От этой версии о покупке самогона Большов уже не отступал, несмотря на все усилия Федота Еремеева заставить его указать место хранения аппарата. Очная ставка с Егором Горбуновым тоже не дала результатов. Егор пялил глаза на Еремеева, чувствуя на спине пронзительный взгляд Максима Ерофеевича, бормотал что-то нечленораздельное, пока, наконец, Федот не закрыл его в темную комнату, чтобы одумался.
Выдворив из сельсовета Ефросинью и оставшись с Большовым наедине, Федот Еремеев сделал попытку поговорить с ним не как должностное лицо, а как земляк с земляком. Но и эта попытка окончилась неудачей.
— Я же не супротивник советской власти, — ответил Большов. — Всякая власть дадена богом, и, стало быть, наше мужицкое дело ей подчиняться. А власть — это закон! С законами я согласный. Вот коли ты меня с самогонкой поймал, штрафуй!

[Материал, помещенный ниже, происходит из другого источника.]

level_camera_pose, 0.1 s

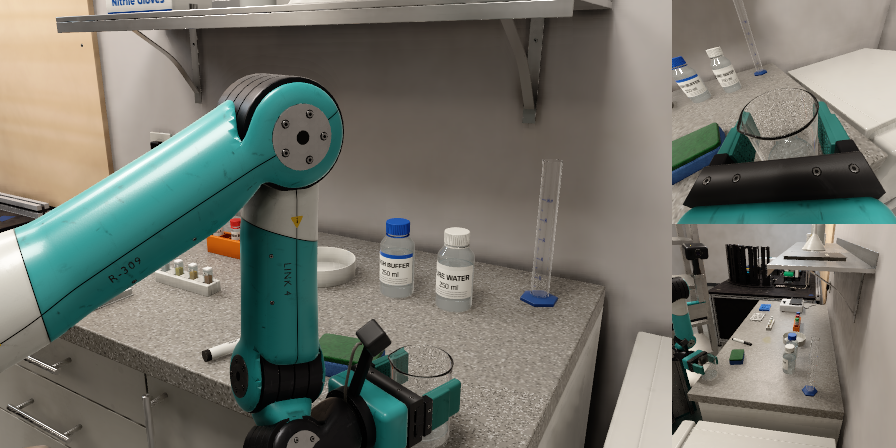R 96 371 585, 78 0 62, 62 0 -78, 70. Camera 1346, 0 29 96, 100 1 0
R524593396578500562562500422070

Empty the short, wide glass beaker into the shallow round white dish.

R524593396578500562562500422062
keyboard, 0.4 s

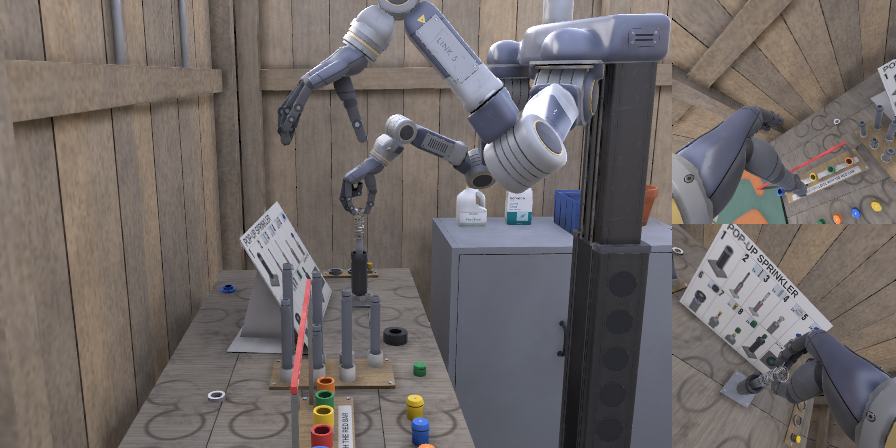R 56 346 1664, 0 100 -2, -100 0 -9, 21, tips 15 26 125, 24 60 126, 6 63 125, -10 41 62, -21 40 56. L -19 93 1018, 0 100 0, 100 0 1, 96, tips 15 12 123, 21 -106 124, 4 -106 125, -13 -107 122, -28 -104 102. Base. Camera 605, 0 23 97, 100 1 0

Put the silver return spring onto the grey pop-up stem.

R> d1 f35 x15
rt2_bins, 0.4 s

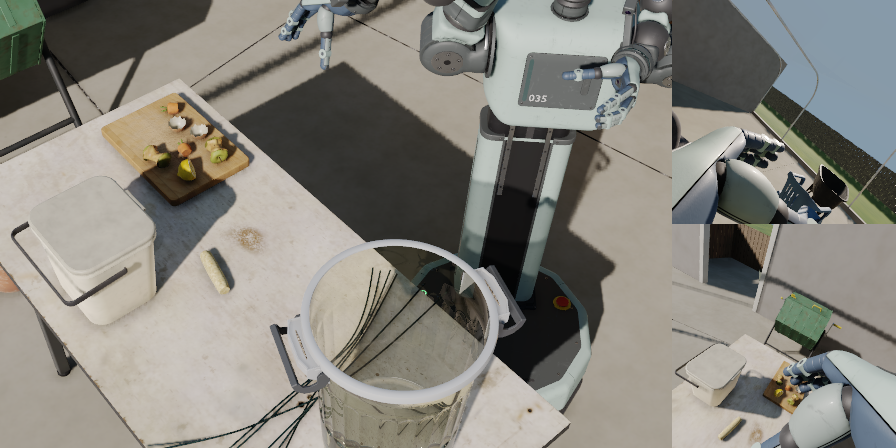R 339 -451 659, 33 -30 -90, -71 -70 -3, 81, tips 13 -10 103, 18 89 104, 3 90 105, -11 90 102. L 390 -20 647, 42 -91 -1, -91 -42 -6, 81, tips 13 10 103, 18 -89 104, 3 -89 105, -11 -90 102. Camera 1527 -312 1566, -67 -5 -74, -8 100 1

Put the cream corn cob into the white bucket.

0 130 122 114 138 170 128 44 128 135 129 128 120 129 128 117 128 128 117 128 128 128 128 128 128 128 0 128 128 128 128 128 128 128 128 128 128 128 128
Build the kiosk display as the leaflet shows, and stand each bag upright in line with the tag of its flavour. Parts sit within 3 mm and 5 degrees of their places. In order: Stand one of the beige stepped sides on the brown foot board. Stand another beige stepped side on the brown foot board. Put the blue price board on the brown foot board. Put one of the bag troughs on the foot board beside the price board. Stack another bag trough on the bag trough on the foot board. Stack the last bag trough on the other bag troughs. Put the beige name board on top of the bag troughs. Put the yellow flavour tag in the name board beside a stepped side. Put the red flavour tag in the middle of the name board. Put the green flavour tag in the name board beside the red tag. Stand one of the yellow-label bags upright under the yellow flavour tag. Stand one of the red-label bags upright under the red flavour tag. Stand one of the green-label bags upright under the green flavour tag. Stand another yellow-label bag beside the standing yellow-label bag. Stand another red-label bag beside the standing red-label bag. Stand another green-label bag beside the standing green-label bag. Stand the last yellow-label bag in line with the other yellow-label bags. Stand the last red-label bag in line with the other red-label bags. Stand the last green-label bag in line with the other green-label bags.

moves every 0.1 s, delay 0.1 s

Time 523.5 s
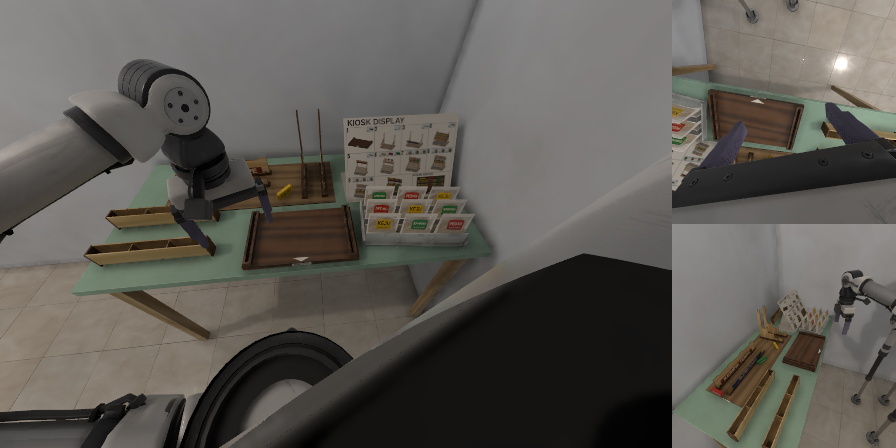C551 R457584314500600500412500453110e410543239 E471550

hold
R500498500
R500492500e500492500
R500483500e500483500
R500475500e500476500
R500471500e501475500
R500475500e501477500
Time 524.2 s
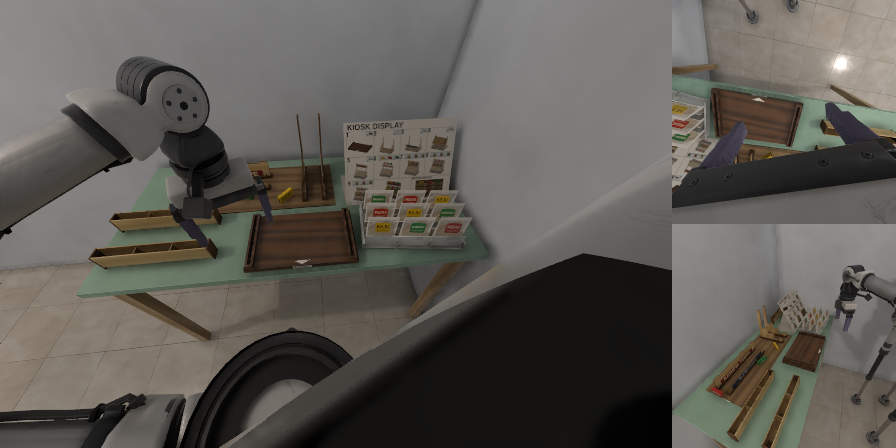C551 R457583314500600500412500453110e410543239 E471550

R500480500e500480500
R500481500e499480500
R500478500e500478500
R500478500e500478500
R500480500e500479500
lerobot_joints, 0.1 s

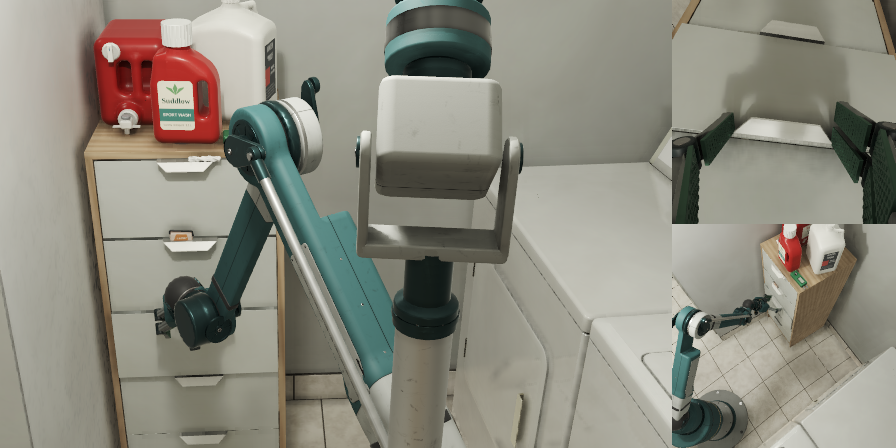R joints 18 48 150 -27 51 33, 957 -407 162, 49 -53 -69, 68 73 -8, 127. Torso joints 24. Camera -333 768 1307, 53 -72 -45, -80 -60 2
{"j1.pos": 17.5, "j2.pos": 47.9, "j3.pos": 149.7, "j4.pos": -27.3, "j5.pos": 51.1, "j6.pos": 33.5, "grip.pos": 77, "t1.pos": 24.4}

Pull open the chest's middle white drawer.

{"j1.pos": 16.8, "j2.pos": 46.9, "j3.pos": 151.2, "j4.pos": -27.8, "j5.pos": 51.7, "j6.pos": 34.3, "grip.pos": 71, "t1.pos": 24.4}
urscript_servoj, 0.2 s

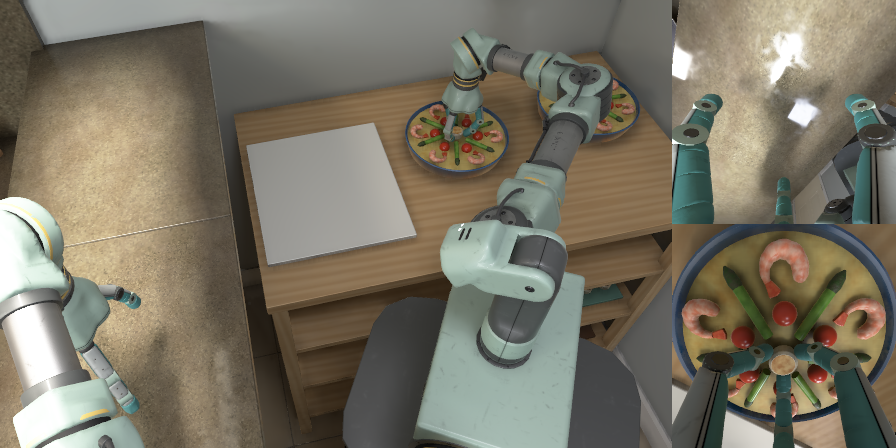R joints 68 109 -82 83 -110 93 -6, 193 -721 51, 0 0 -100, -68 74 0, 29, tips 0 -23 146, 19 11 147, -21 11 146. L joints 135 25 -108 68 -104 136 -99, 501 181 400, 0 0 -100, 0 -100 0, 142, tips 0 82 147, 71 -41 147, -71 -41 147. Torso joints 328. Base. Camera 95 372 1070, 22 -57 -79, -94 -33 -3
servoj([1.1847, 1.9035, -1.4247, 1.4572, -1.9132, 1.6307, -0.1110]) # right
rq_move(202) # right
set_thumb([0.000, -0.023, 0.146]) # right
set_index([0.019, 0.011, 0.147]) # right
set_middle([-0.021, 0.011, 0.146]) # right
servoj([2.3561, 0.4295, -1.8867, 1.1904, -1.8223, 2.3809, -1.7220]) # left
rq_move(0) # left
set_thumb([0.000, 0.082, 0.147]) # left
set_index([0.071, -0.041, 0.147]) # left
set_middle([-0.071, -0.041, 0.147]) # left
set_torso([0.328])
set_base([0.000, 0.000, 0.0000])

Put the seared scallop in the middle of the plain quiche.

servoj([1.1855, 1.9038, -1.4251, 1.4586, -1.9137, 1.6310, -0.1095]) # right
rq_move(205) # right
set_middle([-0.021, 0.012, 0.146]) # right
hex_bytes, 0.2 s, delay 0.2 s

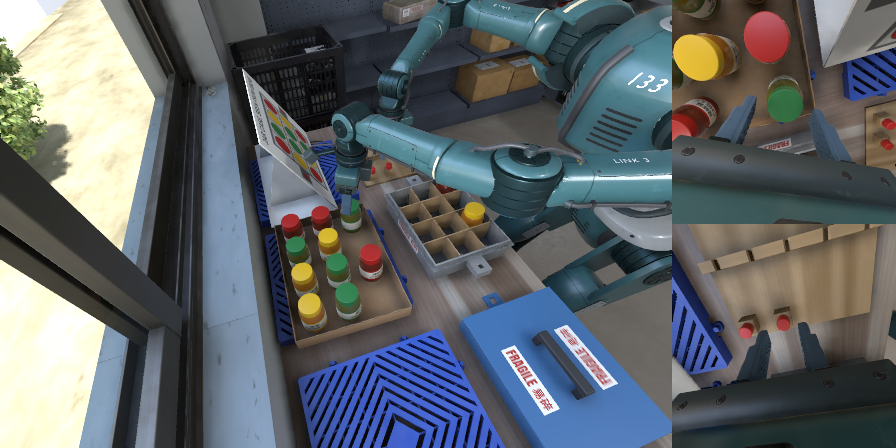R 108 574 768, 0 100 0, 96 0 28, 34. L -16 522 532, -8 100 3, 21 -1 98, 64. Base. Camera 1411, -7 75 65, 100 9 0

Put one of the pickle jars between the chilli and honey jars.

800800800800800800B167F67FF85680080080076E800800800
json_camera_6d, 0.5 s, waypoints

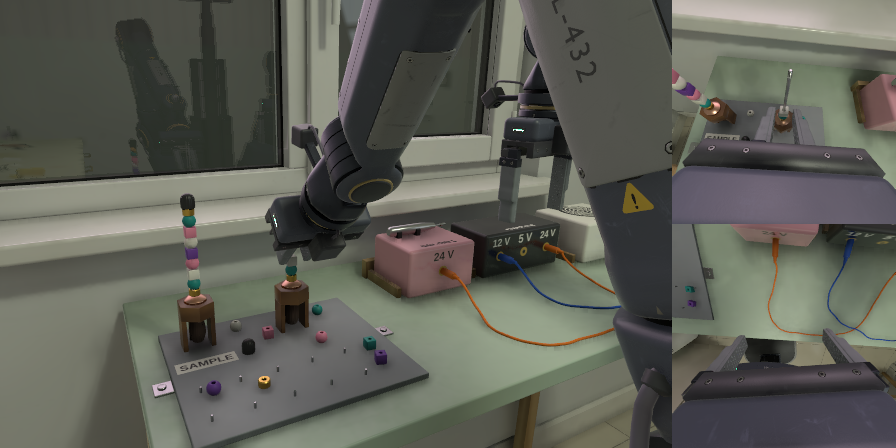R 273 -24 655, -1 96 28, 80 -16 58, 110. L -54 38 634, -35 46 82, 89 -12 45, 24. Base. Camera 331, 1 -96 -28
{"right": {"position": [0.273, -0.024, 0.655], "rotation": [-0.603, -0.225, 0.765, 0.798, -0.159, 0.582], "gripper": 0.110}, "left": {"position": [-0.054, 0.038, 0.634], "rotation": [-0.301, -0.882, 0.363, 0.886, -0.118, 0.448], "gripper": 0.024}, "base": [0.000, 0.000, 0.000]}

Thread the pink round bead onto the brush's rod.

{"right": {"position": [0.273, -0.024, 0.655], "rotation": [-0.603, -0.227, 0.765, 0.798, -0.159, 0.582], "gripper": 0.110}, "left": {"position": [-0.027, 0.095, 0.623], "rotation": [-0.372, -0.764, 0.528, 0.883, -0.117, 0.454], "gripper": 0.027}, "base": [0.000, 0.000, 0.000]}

— Да пес с ней, с энтой самогонкой! — махнул рукой Федот Еремеев. — Охота тебе пить, так хоть в три глотки пей. Ведь понимаешь же ты, Максим Ерофеевич, пошто мы ее преследуем? Государству хлеб нужон до зарезу, вы же хлебушко перегоняете на зелье. Нам прошлый раз ты пообещал сдать в казенный амбар всего-навсего двадцать фунтов зерна, но перегнал на аппарате, наверно, уже не один десяток пудов! Куда ты гнешь, в кою сторону? Или хочешь советскую власть на колени поставить?